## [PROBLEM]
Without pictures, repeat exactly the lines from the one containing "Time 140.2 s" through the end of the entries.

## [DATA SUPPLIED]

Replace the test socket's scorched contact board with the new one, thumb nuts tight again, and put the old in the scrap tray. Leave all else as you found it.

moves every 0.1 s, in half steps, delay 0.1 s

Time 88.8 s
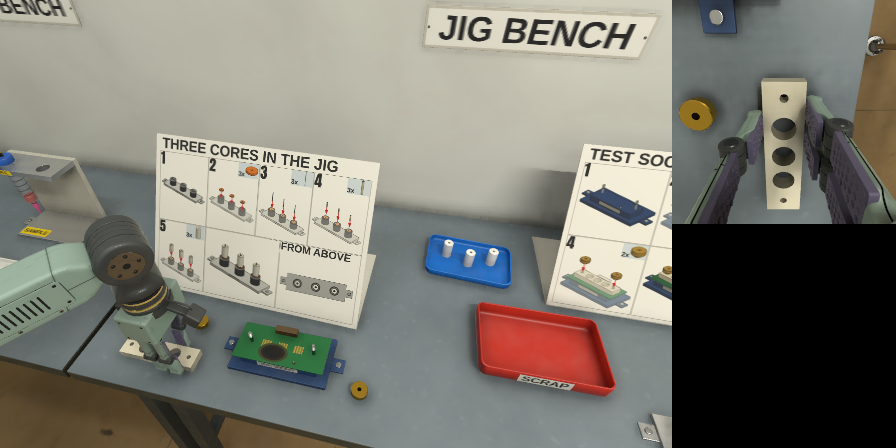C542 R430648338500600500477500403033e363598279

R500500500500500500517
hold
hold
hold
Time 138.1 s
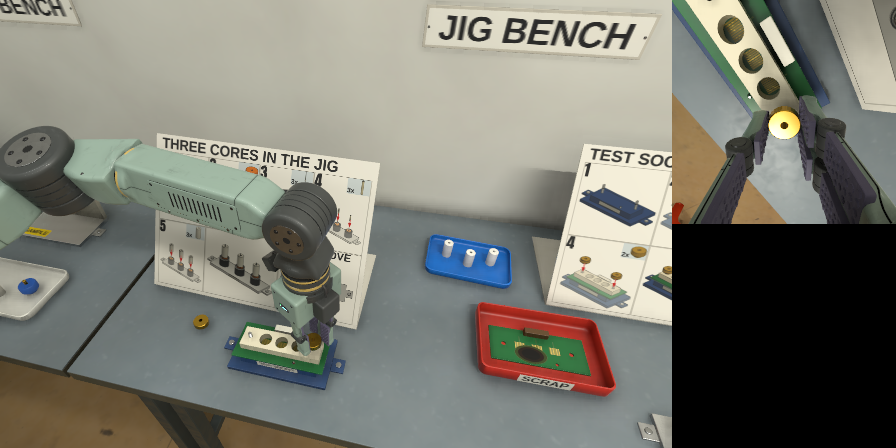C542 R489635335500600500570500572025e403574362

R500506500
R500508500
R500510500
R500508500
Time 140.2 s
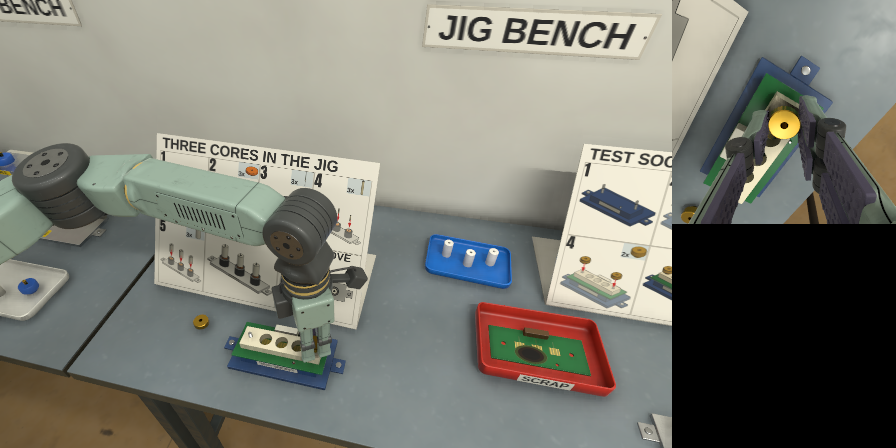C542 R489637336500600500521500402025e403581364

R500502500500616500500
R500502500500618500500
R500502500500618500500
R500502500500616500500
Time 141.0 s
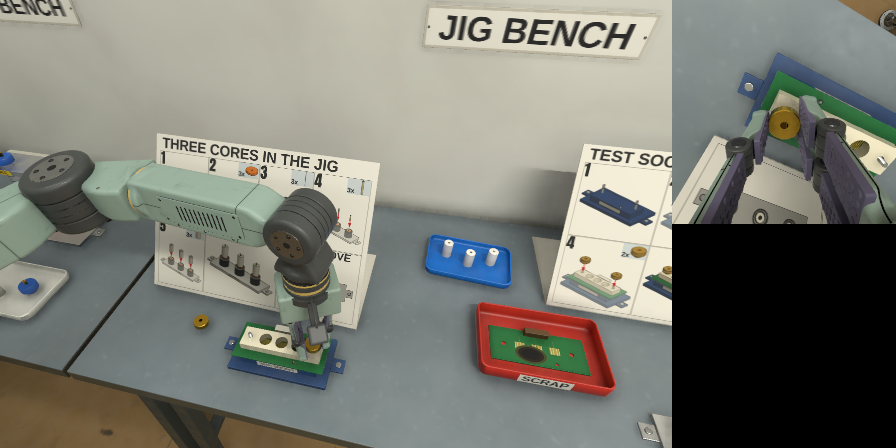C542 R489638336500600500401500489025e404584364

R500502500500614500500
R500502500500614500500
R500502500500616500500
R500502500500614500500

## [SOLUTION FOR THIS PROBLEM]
Time 140.2 s
C542 R489637336500600500521500402025e403581364

R500502500500616500500
R500502500500618500500
R500502500500618500500
R500502500500616500500
Time 141.0 s
C542 R489638336500600500401500489025e404584364

R500502500500614500500
R500502500500614500500
R500502500500616500500
R500502500500614500500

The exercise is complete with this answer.